Der Videobeweis macht den Fußball gerechter, bremst aber auch Emotionen aus und sorgt wöchentlich für hitzige Diskussionen. Manu Thiele zieht Bilanz nach fünf Jahren VAR.
Der Video Assistant Referee (VAR) soll den Fußball gerechter machen, trotzdem gibt es immer wieder Diskussionen. Was muss sich verbessern? Was sagen die Schiedsrichter?

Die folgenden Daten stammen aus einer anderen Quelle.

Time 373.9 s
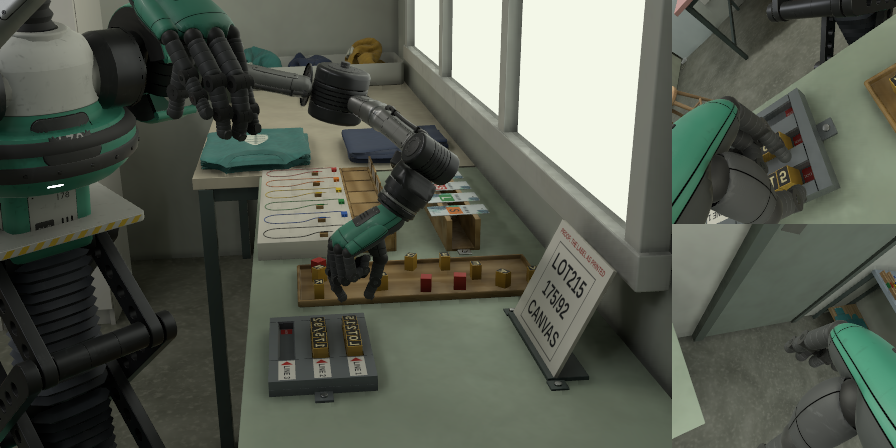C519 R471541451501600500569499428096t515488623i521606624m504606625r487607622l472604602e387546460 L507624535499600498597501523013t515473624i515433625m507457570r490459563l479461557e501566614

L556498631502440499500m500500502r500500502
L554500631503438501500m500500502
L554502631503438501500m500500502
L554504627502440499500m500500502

Im Fußball machen ständig neue Worte Karriere. Shootingstar der fußballspezifischen Fachbegriffe ist der VAR, der Video-Assistent-Referee. Der ist im Gegensatz zu Libero, Viererkette und Gegenpressing nicht auf dem Platz, sondern am grünen Tisch entstanden und aktuell das meistdiskutierte Thema im deutschen Fußball. Manche können sich diesen ohne den VAR gar nicht mehr vorstellen, andere würden ihn gern ebenso in der Versenkung verschwinden sehen wie einst den Libero.
Weniger Druck für Schiris
Bei der Bilanz, die Bolzplatz by Manu Thiele nach fünf Jahren VAR zieht, geht es zunächst darum, was dieses Hilfsmittel im Kopf des Schiedsrichters auslöst. Die erste These: der VAR nimmt Druck raus. Schiedsrichter haben über 200 Entscheidungen pro Spiel zu treffen. Durch den VAR wird nicht nur die Angst vor gravierenden Fehlentscheidungen gelindert. Falls es doch zu einem Irrtum kommt, ist der Schiri auch nicht mehr der alleinige Sündenbock, auf den alle Wut niedergeht.

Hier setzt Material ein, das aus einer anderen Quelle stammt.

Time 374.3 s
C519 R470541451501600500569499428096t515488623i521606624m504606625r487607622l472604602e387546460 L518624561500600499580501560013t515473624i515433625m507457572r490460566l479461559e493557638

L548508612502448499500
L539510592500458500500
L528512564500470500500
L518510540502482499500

Über die neue Rolle des Schiedsrichters verändert der VAR auch das Spiel selbst. Es wird meist defensiver gepfiffen, das Spiel erstmal laufen gelassen, um mit einer möglichen Fehlentscheidung keine Torchance zu verhindern. Das sorgt zwar für Kopfschütteln, wenn bei einer klaren Abseitssituation die Fahne des Linienrichters erst nach Beendigung des Angriffs hochgeht. Insgesamt läuft das Spiel flüssiger, solange der VAR nicht eingreift.

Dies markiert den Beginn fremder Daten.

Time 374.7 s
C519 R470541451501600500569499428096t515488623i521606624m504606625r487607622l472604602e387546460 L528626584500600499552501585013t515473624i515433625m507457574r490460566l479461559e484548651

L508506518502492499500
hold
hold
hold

Bundesliga-Schiedsrichter Daniel Siebert hat den VAR schätzen gelernt. Im Gespräch mit Manu Thiele beschreibt er die Stärken des VAR, sieht aber auch die Grenzen der Technik.
Einheitlichkeit fehlt
Bekommt der Schiedsrichter dann aber das Signal, dass eine Situation überprüft wird, kommt der Spielfluss komplett zum Erliegen. Noch gravierender sind die Folgen für den Gefühlshaushalt der Anhänger. Oft wird ihr spontaner Jubel erst abrupt unterbunden und dann müssen sie eine gefühlte Ewigkeit warten, ob sie die Arme wieder hochreißen können oder den Kopf senken müssen.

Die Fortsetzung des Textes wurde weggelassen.